My prospect for procuring the necessaries of life in this country, is desperate and dreary. I am now cast adrift on the ocian of society without the means of making an harbour: Nor have I one shilling to enable me to fill an hungry stomach. The limits of a Jail have cut me off from the power of labouring: and the frowns of the world never have failed to pursue the miserable.

Here I can stay no longer. I have therefore turned my humble views towards the Mississippi. There, thro the benevolence of a virtuous & humane stranger (Capt. Sparks) I have some hope.

This Gentleman possesses a farm, (which is well stocked) about fifty miles above the Natches; his military profession prevents his residence thereon: He has offered me the use & occupation of it, provided I can remove to that country. I am now placed in a painfull dilema. I must either remain here, & encounter poverty misery & scorn; or I must assume the humble posture of beging assistance from the benevolence of Man. Want, the cruel want of bread, with all its horrors, will not suffer me to hesitate. I will, then, address the humanity of society. I will (in the humility of my distress) say to you Sir, I am a man, a human being, who is wreatched, I am one of Gods creatures, whose wants are real & pressing, I have been imprisoned and oppressed, I have combated adversity with courage, and I want three or four hundred Dollars to remove me & my children to a place where our honest labour will supply us with food & raiment. You are able to lend me that sum, I claim it from your benevolence. Can I doubt your morallity? no! I will not. The future comfort of my smiling children, and the peacefull & humble content of my gray hairs, will be so many Orisons of gratitude offered to the throne of a benign heaven, for a continuance of its blessings on you! And I shall have the exquisite and gratefull pleasure of returning again to you, the heaven inspired benevolent loan.

But, Sir, should pecuniary assistance be out of your power, (and you do not deem it improper) you may so arrange matters, as to enable Capt. Richd. Sparks to remove my family when he marches his troops from this country.
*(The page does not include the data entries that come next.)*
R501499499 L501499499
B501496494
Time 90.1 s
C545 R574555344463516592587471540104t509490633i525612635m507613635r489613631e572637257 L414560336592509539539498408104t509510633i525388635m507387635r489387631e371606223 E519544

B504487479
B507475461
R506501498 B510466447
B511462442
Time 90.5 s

This he can do at a small, very small expence, and I have no doubt he will do it, if he shall be so authorised

If I shall fail, (which heaven avert, & I cannot believe) and I find friendship hath become the handmaid to interest, & that benevolence, in disgust, has quitted the Earth, and sought his native heaven, I have nothing left, but to plunge my Soul into eternity, & rely on the mercies of a benign God.

I am Sir, with due respect yr. Obdt. Servt.

Jno. Monroe

RC (DLC); addressed: “The President of the United States”; franked; endorsed by TJ as received 22 Sep. and so recorded in SJL.
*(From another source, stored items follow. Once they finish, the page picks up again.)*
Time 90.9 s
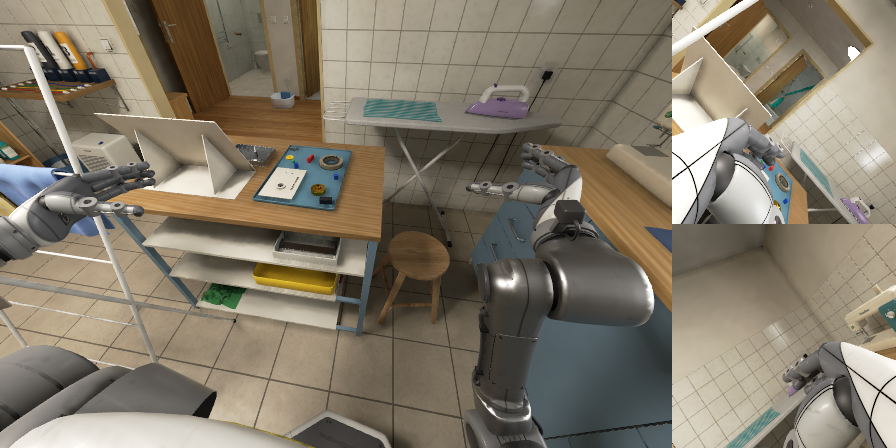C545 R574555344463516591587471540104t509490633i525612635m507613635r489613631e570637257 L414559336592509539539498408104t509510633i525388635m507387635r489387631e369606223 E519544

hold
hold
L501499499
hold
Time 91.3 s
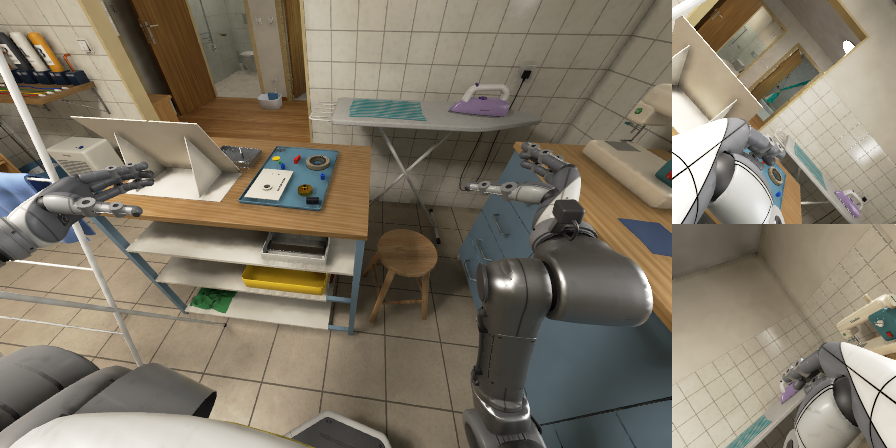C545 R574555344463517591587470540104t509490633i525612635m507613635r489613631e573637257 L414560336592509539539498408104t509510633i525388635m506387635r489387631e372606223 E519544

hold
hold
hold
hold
solicitor for any office: Monroe had most recently requested appointment to office in New Orleans (Monroe to TJ, 11 Sep. 1803, 16 Jan. 1804).
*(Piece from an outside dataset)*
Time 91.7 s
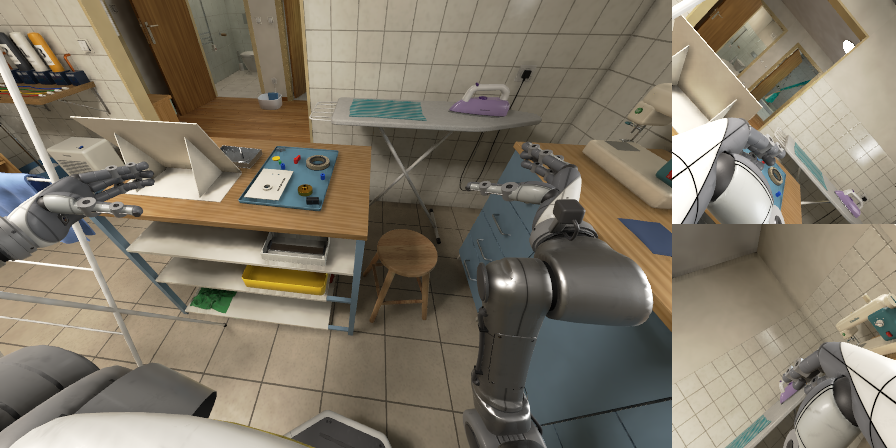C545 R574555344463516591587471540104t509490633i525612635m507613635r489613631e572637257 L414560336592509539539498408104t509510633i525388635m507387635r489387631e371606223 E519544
Richard Sparks was an officer with the Third Regiment of Infantry (Heitman, Dictionary description begins Francis B. Heitman, comp., Historical Register and Dictionary of the United States Army, Washington, D.C., 1903, 2 vols. description ends , 1:909; Madison, Papers, Sec. of State Ser., 5:572-3).

lend me that sum: in 1809, Monroe wrote to TJ of his regret over this request for financial aid (RS description begins J. Jefferson Looney and others, eds., The Papers of Thomas Jefferson: Retirement Series, Princeton, 2004- , 15 vols. description ends 1:405-6).